Preconditioning in Cardiomyocytes Protects by Attenuating Oxidant Stress at Reperfusion

Terry L. Vanden Hoek, Lance B. Becker, Zuo-Hui Shao, Chang-Qing Li, Paul T. Schumacker

From the Section of Emergency Medicine, Department of Medicine, The University of Chicago, Chicago, Ill.

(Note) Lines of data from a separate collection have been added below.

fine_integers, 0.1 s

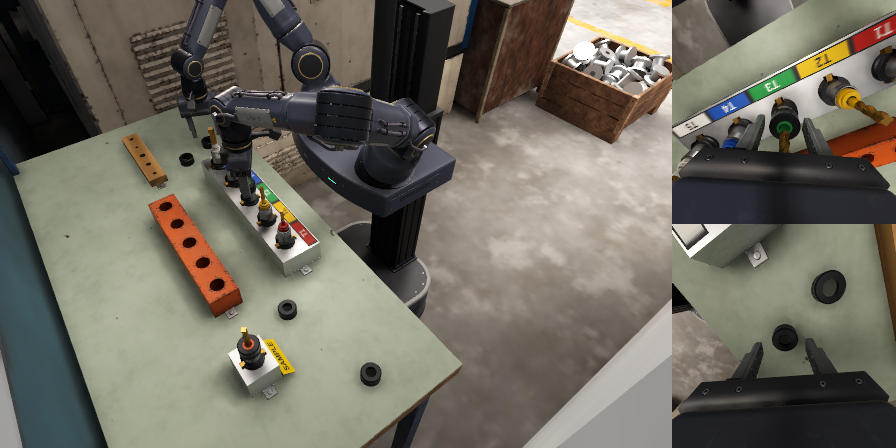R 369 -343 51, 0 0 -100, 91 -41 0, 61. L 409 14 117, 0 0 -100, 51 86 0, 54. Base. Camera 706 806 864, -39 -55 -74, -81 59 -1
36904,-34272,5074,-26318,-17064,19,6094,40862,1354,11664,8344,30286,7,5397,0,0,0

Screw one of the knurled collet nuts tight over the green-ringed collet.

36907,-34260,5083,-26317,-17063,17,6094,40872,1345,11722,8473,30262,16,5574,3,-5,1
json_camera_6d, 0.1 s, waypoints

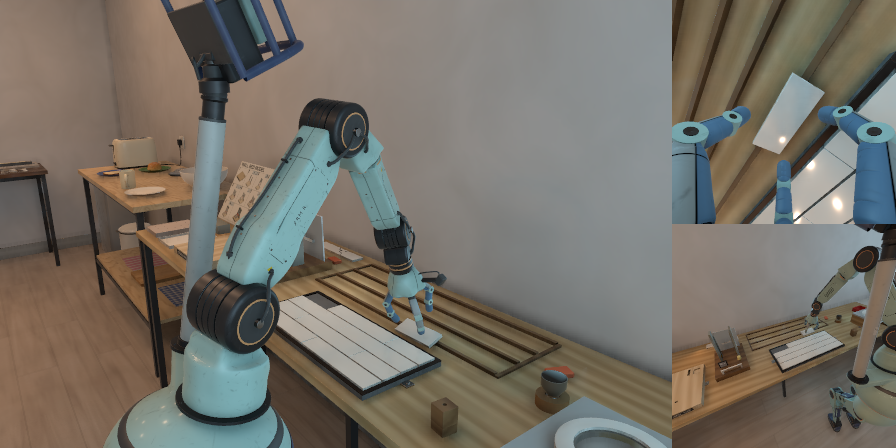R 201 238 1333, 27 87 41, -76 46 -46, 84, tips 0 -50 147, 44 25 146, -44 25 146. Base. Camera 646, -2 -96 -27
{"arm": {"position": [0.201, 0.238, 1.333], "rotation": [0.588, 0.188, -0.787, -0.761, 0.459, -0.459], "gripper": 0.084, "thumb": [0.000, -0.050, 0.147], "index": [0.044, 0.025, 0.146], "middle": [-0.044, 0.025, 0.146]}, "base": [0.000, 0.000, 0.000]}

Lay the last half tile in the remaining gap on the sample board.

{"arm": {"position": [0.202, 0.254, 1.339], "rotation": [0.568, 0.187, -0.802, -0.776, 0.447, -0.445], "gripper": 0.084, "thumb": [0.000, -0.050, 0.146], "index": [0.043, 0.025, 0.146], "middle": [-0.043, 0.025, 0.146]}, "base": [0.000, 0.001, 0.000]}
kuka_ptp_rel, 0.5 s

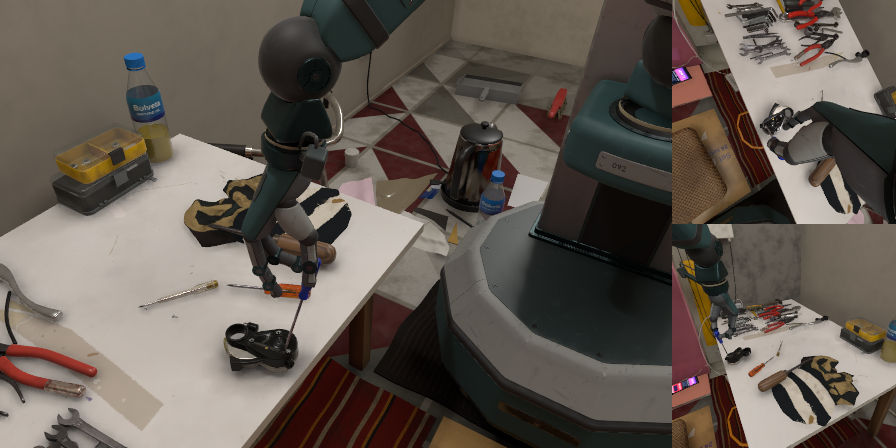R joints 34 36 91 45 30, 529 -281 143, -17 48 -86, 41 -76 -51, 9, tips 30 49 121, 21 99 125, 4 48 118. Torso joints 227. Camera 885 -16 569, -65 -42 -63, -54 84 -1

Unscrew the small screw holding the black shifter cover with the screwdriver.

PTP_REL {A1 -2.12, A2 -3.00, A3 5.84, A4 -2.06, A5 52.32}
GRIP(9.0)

Correspondence to Paul T. Schumacker, PhD, Department of Medicine, MC6026, The University of Chicago, 5841 S Maryland Ave, Chicago, IL 60637. E-mail pschumac{at}medicine.bsd.uchicago.edu

Abstract—Cardiomyocyte death after ischemia/reperfusion correlates with oxidant stress, and antioxidants confer protection in that model. Preconditioning (PC) with hypoxia or adenosine also confers protection, leading us to hypothesize that PC protects by attenuating oxidant generation during subsequent ischemia/reperfusion. Chick cardiomyocytes were preconditioned with 10 minutes of hypoxia or adenosine (100 µmol/L), followed by 1 hour of simulated ischemia and 3 hours of reperfusion. Adenosine PC decreased cell death from 50±3% to 18±4% and enhanced the return of contractions during reperfusion, as observed previously with hypoxic PC. A transient burst of dichlorofluorescein (sensitive to H₂O₂) oxidation that was significantly attenuated by PC initiated by hypoxia or adenosine was seen at reperfusion. The protein kinase C (PKC) inhibitor Go-6976 and the mitochondrial ATP-sensitive K⁺ (K_ATP) channel inhibitor 5-hydroxydecanoate each abolished protection and abrogated the PC-induced attenuation of reperfusion oxidant stress. By contrast, when given only at reperfusion, the K⁺ channel opener pinacidil or the antioxidants 2-mercaptopropionylglycine and 1,10-phenanthroline decreased oxidant stress at reperfusion and improved survival and return of contractions. Thus, PC protection is associated with an attenuation of the oxidant burst at reperfusion, regardless of the method by which PC is triggered. Loss of PC protection associated with PKC inhibition or K_ATP channel inhibitors is associated with a restoration of that oxidant stress. These results suggest a mechanism for PC protection and reveal a functional link between PKC activation and K_ATP channel activation in that pathway.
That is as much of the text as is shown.